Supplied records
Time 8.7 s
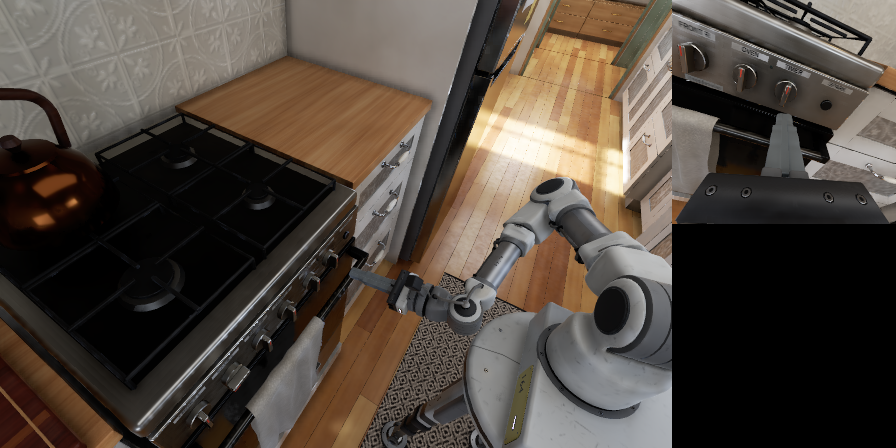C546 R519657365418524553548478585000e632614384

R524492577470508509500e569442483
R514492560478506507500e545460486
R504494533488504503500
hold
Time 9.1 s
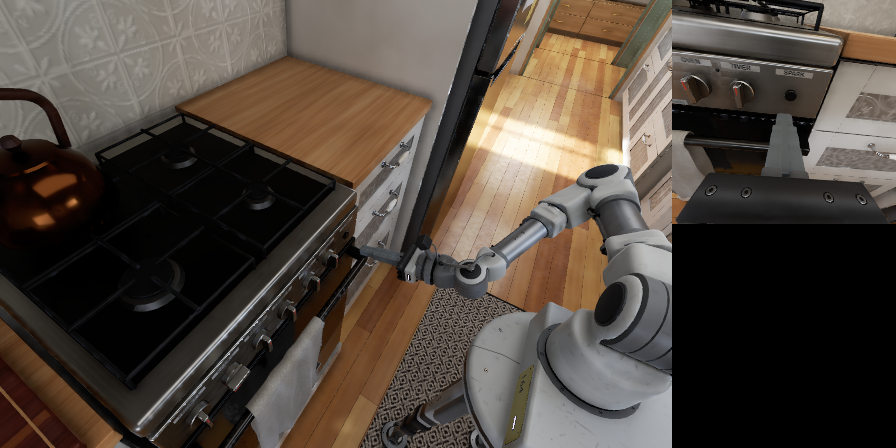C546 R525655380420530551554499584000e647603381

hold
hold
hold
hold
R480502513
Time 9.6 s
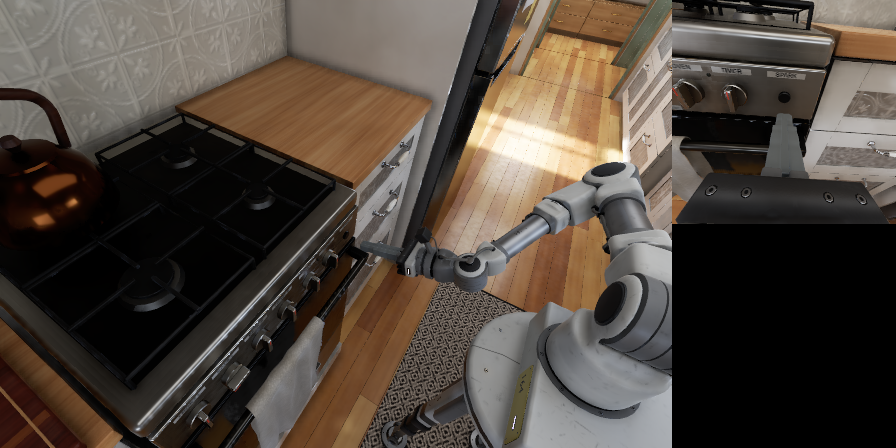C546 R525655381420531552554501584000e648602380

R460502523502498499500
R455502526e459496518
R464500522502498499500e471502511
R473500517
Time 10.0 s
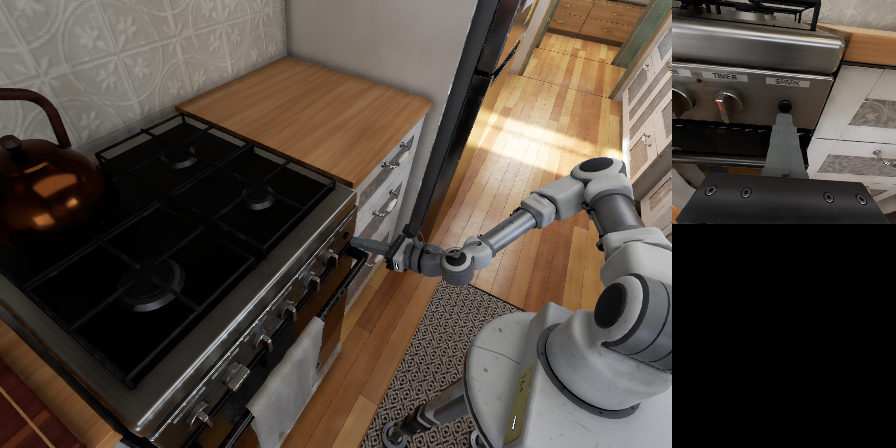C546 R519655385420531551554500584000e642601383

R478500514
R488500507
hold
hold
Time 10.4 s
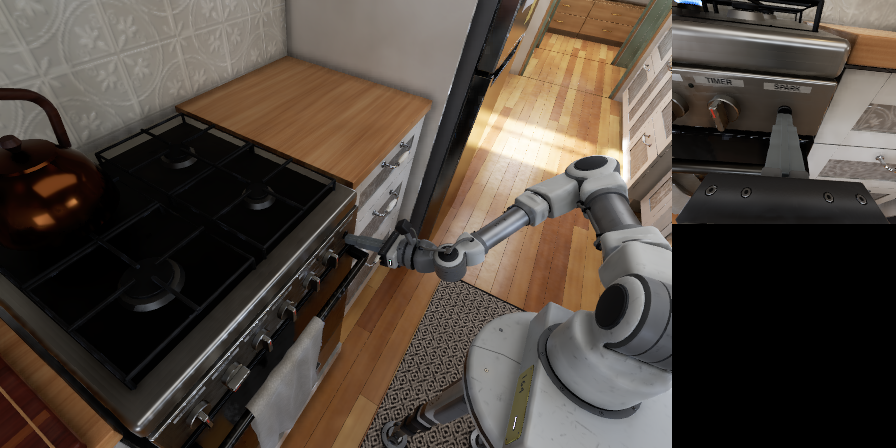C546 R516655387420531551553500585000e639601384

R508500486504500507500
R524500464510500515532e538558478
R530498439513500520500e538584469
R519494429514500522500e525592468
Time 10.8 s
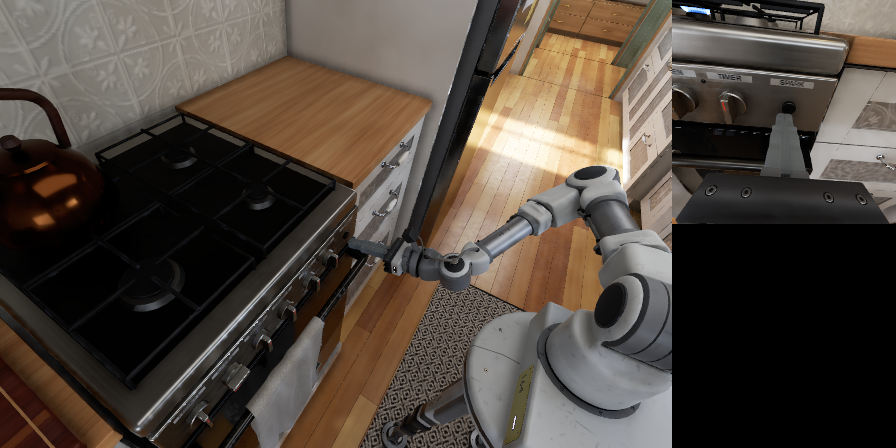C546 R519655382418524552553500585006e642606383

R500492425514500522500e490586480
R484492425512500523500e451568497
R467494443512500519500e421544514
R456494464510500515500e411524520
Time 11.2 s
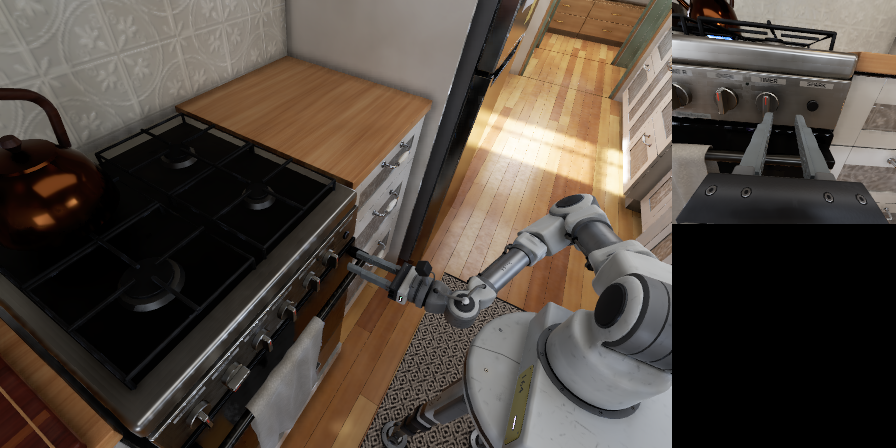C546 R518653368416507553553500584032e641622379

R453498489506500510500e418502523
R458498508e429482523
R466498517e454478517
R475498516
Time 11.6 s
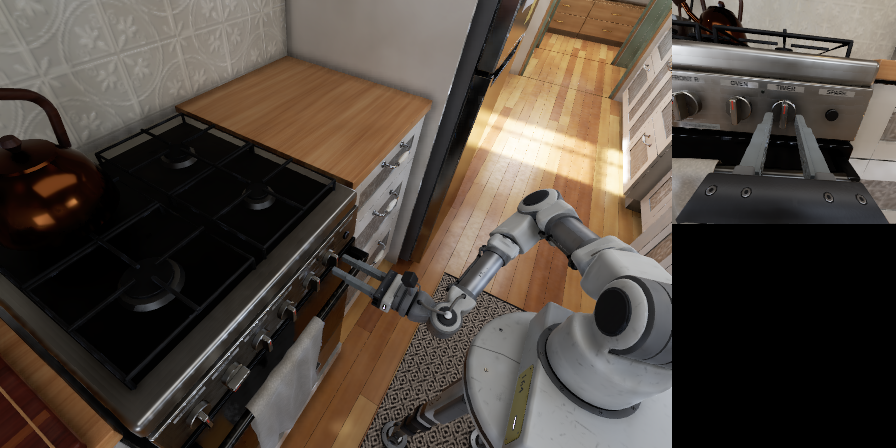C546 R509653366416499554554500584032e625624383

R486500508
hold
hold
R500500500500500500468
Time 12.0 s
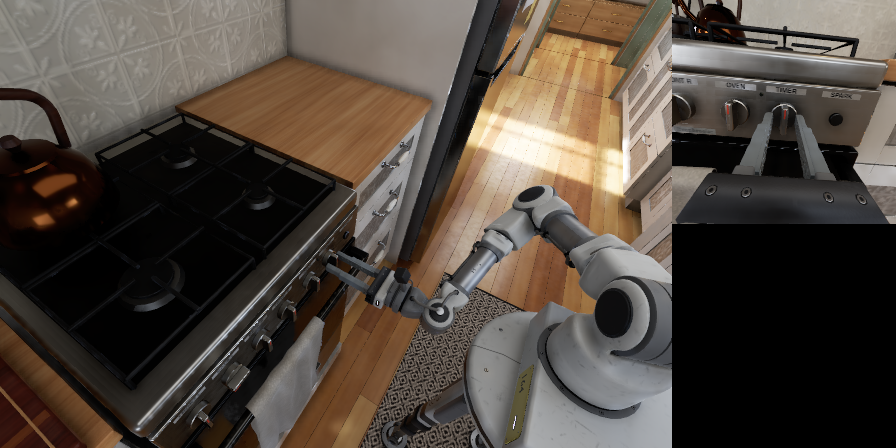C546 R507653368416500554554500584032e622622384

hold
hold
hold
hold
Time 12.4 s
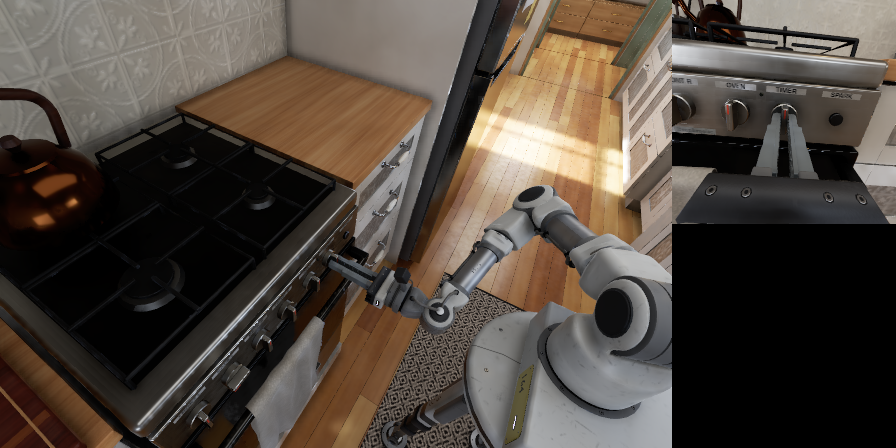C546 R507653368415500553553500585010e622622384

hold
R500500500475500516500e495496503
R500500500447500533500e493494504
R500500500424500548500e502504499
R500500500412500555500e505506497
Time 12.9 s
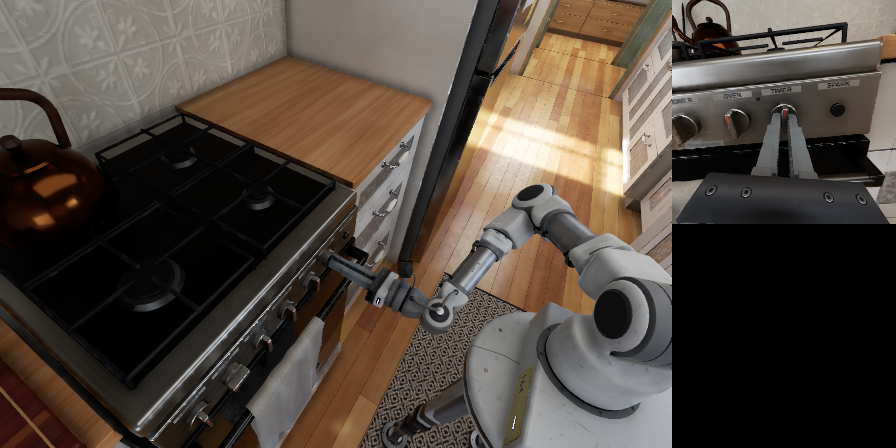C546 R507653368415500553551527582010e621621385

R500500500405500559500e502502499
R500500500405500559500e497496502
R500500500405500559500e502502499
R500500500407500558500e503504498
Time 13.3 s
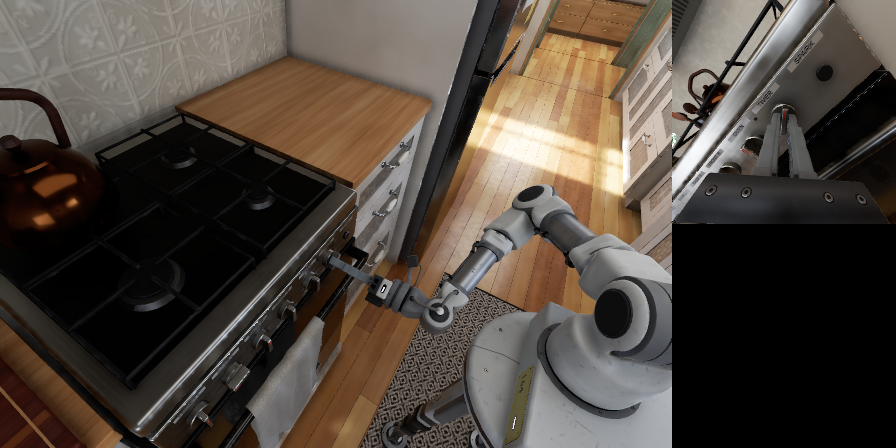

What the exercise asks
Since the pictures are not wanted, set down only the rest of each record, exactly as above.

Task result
Time 8.7 s
C546 R519657365418524553548478585000e632614384

R524492577470508509500e569442483
R514492560478506507500e545460486
R504494533488504503500
hold
Time 9.1 s
C546 R525655380420530551554499584000e647603381

hold
hold
hold
hold
R480502513
Time 9.6 s
C546 R525655381420531552554501584000e648602380

R460502523502498499500
R455502526e459496518
R464500522502498499500e471502511
R473500517
Time 10.0 s
C546 R519655385420531551554500584000e642601383

R478500514
R488500507
hold
hold
Time 10.4 s
C546 R516655387420531551553500585000e639601384

R508500486504500507500
R524500464510500515532e538558478
R530498439513500520500e538584469
R519494429514500522500e525592468
Time 10.8 s
C546 R519655382418524552553500585006e642606383

R500492425514500522500e490586480
R484492425512500523500e451568497
R467494443512500519500e421544514
R456494464510500515500e411524520
Time 11.2 s
C546 R518653368416507553553500584032e641622379

R453498489506500510500e418502523
R458498508e429482523
R466498517e454478517
R475498516
Time 11.6 s
C546 R509653366416499554554500584032e625624383

R486500508
hold
hold
R500500500500500500468
Time 12.0 s
C546 R507653368416500554554500584032e622622384

hold
hold
hold
hold
Time 12.4 s
C546 R507653368415500553553500585010e622622384

hold
R500500500475500516500e495496503
R500500500447500533500e493494504
R500500500424500548500e502504499
R500500500412500555500e505506497
Time 12.9 s
C546 R507653368415500553551527582010e621621385

R500500500405500559500e502502499
R500500500405500559500e497496502
R500500500405500559500e502502499
R500500500407500558500e503504498
Time 13.3 s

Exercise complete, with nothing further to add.